FDG-PET and FDG-PET/CT are not without limitations. Stand-alone PET lacks spatial resolution and anatomic correlation, but this is alleviated by the hybrid PET/CT technology. Furthermore, FDG is a nonspecific tracer. This is especially challenging in the overall differentiating between the main clinical indications, malignancies and inflammatory conditions, but also within these disease entities, there may be issues caused by the nonspecific changes in uptake following instrumentation, surgery, chemotherapy, and radiotherapy. However, there are also intrinsic factors affecting the specificity.

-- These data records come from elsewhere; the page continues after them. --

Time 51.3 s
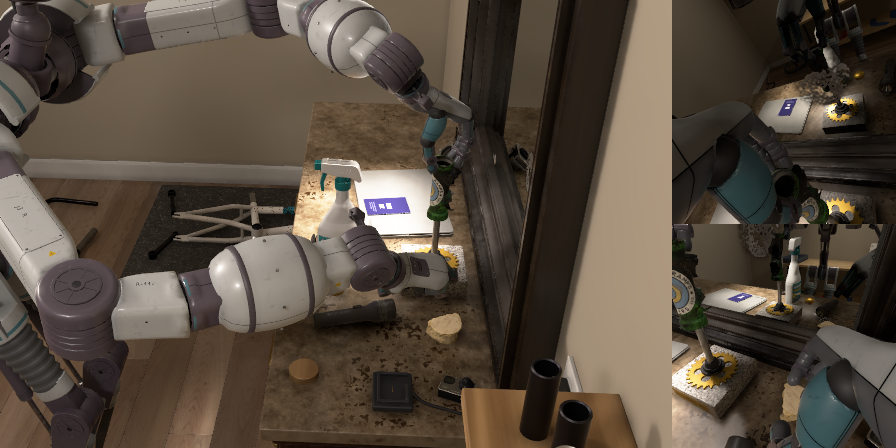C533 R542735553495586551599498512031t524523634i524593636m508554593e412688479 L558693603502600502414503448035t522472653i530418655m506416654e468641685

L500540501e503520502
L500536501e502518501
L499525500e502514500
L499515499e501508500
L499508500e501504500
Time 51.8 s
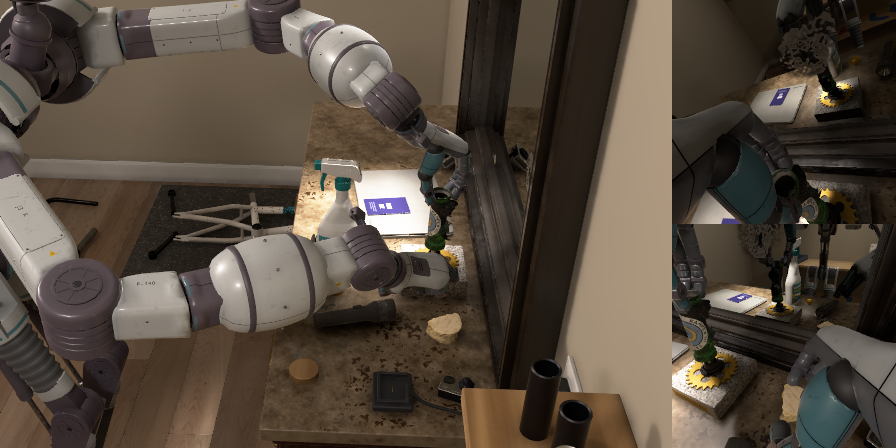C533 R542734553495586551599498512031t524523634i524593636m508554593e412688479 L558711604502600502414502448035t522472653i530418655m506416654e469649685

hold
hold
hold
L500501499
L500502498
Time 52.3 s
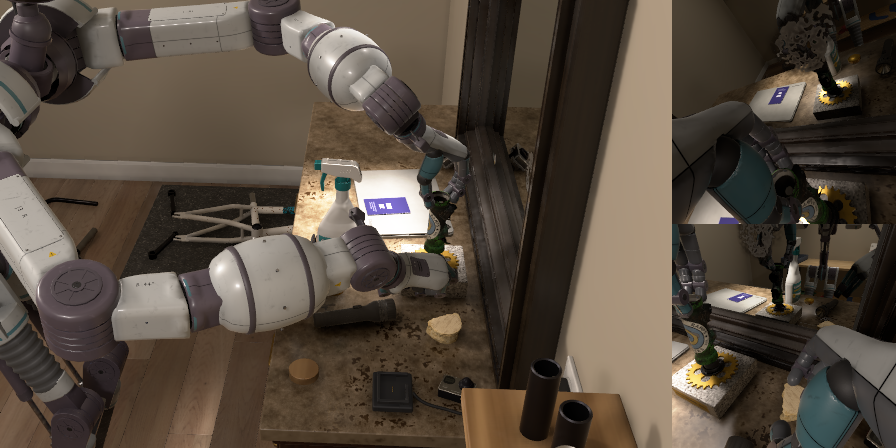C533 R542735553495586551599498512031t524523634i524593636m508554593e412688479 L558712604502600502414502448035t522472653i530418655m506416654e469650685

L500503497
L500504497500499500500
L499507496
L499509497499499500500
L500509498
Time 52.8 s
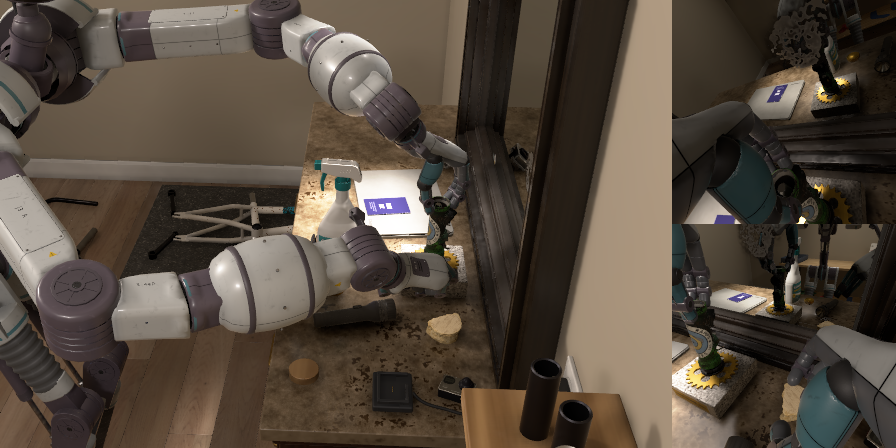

First, GLUT transporters are ubiquitous, and physiologic uptake may be present in many organs or tissues using glucose, and thus, there are many potential sites of nonspecific physiologic FDG uptake, most notably muscles, brain, and heart. FDG is excreted through urine, which may hamper the assessment of the urinary tract. FDG is also excreted to the bowel, and furthermore, the normal bacterial flora uses glucose to some extent, which may give rise to both focal and diffuse uptake in the bowel. Some advocate catheter a demeure and bowel cleansing, but there is no consensus on the routine use. Finally, FDG competes with glucose and thus the net FDG uptake in pathologic processes depends on blood glucose levels .

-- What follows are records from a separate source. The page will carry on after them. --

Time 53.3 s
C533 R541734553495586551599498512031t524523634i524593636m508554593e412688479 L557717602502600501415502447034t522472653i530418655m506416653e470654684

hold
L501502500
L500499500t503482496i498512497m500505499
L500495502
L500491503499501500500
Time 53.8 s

With this in mind, some basic considerations in patient preparation before FDG injection should be considered. Skeletal muscle is by far the largest organ structure and accounts for the majority of glucose metabolism in healthy human beings. Therefore, it also has the largest FDG uptake capacity . The degree of physiologic FDG uptake should therefore be decreased as much as possible to minimize any detrimental effect on target-to-background contrast, which may hamper the detection of pathologically FDG-avid lesions. This is accomplished by fasting for at least 4–6 hours before FDG injection, avoiding exercise, and resting during the uptake period .
The plasma glucose level in patients should also be normal before the administration of FDG. Skeletal muscles mostly take up FDG by insulin stimulation of GLUT, and euglycemic hyperinsulinemia has been shown experimentally to cause increased FDG uptake in muscles with no effect on malignant cells . Despite sufficient fasting, chronic hyperglycemia (>200 mg/dL [∼11 mmol/L]) is not uncommon as it occurs often in patients with type 2 diabetes. However, this has been shown to have minimal effects on the diagnostic performance of FDG-PET with no correlation between FDG muscle uptake and plasma glucose level . Therefore, if scans cannot be rescheduled, hyperglycemia is preferable to hyperinsulinemia, and administering insulin before FDG injection should be avoided. Of course, these caveats become even more important if FDG is to be used for assessing the musculoskeletal system, for example, evaluation of potential skeletal metastases.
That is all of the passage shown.